Budget requests exceed funds by $10.3 million
YOUNGSTOWN
The Mahoning County commissioners will be sorting through nearly $60.5 million in budget requests from county departments as they pare that number down to about $50.2 million in spending.
The $50.2 million in general-fund revenue estimated by the county budget commission for 2014 is close to the commissioners’ appropriation for this year, which rounds off to about $50.3 million.
Commissioner David Ditzler said public safety, specifically the sheriff’s department and the prosecutor’s office, will be his highest spending priorities.
“The most important thing that we do as elected officials is make sure that the county is safe, not only for the residents, but to entice new businesses,” he said. “It’s important that we promote a safe environment in Mahoning County.”
The biggest request came from Sheriff Jerry Greene, who seeks nearly $21.7 million for 2014, compared with the $18.4 million his department will spend this year.
The county bolstered the sheriff’s budget by $500,000 from casino-tax revenues this year, said Audrey Tillis, budget director.
With the county’s main jail having been fully reopened in April, Greene seeks extra money to reopen the 96-bed minimum-security jail to overnight use and establish a drug-abuse rehabilitation program within the low-security lockup.
Due to budget constraints, the minimum-security jail, which is now a staging area for the day-reporting inmate work detail, hasn’t been open for overnight use since May 2010.
At a Friday budget hearing for the coroner’s office, Tillis announced that one of the county’s two sales taxes will be on the May 2014 ballot.
Both are now half-percent taxes, with one being continuous and the other being a five-year tax.
It will be up to the commissioners whether to renew the five-year tax as is, or change the amount or duration of that tax when it goes on the ballot next year, she said.
Dr. David Kennedy, county coroner, proposed a 2014 budget of $807,518 for his department, compared with the $759,940 his department will spend this year.
The increase stems in part from increases in professional services costs, including such things as body transport and lab tests, and his desire to give his staff a 3 percent raise.
“There’s nothing frivolous in there, but I won’t not order an autopsy because we don’t have the money,” Dr. Kennedy said of his budget request.
“We can always make adjustments if we have to later in the year,” Tillis replied.

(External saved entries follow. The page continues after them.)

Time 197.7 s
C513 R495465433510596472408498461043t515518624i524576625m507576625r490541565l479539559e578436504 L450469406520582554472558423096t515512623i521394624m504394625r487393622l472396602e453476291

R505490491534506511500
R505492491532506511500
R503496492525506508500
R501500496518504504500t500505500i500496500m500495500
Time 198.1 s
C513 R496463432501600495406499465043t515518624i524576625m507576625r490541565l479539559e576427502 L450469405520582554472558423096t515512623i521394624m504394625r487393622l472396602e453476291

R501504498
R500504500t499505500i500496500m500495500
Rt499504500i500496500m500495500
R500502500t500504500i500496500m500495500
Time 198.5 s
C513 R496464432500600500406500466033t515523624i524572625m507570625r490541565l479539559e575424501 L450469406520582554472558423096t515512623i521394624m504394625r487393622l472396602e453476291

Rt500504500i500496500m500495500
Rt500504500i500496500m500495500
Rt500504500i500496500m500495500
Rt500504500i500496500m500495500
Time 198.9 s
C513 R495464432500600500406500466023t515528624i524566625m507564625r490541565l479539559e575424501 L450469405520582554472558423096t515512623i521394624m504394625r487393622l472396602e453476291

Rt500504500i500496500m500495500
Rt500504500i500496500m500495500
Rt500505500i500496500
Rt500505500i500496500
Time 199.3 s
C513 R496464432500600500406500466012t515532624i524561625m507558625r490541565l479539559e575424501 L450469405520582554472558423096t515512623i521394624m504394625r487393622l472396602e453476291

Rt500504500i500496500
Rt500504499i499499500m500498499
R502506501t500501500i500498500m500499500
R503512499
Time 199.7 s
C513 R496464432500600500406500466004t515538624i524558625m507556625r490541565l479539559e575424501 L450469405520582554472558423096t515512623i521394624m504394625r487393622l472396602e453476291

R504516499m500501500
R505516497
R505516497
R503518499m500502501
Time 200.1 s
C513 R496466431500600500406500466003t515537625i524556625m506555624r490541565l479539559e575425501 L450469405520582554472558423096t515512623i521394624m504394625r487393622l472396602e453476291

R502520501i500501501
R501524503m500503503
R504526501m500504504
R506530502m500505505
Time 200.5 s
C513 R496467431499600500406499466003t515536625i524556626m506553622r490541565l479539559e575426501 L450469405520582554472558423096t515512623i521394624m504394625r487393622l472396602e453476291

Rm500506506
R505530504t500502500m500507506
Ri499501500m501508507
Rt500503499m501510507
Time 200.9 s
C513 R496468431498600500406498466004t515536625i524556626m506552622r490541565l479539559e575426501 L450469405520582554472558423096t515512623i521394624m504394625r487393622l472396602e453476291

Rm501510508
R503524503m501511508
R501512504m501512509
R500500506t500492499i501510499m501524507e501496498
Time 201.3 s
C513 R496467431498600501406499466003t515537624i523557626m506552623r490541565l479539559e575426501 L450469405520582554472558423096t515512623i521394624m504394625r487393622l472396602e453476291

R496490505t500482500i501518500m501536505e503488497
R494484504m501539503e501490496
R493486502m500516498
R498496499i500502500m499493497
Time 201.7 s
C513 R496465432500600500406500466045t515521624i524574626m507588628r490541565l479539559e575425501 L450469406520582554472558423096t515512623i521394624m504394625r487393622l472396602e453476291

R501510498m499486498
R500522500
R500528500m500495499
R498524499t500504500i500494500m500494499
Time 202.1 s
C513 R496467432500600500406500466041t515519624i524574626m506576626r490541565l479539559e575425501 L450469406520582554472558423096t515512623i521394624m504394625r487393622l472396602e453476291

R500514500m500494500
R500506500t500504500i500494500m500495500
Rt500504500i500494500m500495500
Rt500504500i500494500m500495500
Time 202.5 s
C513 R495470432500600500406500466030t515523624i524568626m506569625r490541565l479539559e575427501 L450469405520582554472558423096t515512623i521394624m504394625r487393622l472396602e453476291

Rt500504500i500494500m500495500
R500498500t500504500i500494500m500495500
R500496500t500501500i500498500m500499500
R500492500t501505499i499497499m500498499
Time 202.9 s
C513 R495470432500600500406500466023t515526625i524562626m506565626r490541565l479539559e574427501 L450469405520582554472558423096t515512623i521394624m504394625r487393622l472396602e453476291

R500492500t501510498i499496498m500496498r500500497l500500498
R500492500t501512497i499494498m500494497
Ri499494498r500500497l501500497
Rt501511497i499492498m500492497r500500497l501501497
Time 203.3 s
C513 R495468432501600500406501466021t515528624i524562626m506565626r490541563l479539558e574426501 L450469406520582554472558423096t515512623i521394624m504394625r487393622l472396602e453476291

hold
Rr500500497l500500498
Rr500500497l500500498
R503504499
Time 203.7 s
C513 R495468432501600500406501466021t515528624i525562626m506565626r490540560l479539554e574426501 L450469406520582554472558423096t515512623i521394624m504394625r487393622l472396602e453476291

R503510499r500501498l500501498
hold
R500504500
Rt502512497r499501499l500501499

Dr. Kennedy said the county’s three coroner’s investigators, who earn about $12 per hour, are underpaid, and that a fourth coroner’s investigator position is now vacant because an investigator recently left for a similar job paying $8 per hour more in Cleveland.
Coroner’s investigators, who are on round-the-clock call, take photographs and preserve evidence at death scenes, conduct interviews, assist at autopsies, write reports and communicate with bereaved families.
Besides himself, Dr. Kennedy’s staff consists of Dr. Joseph Ohr, forensic pathologist, the three investigators and two secretaries.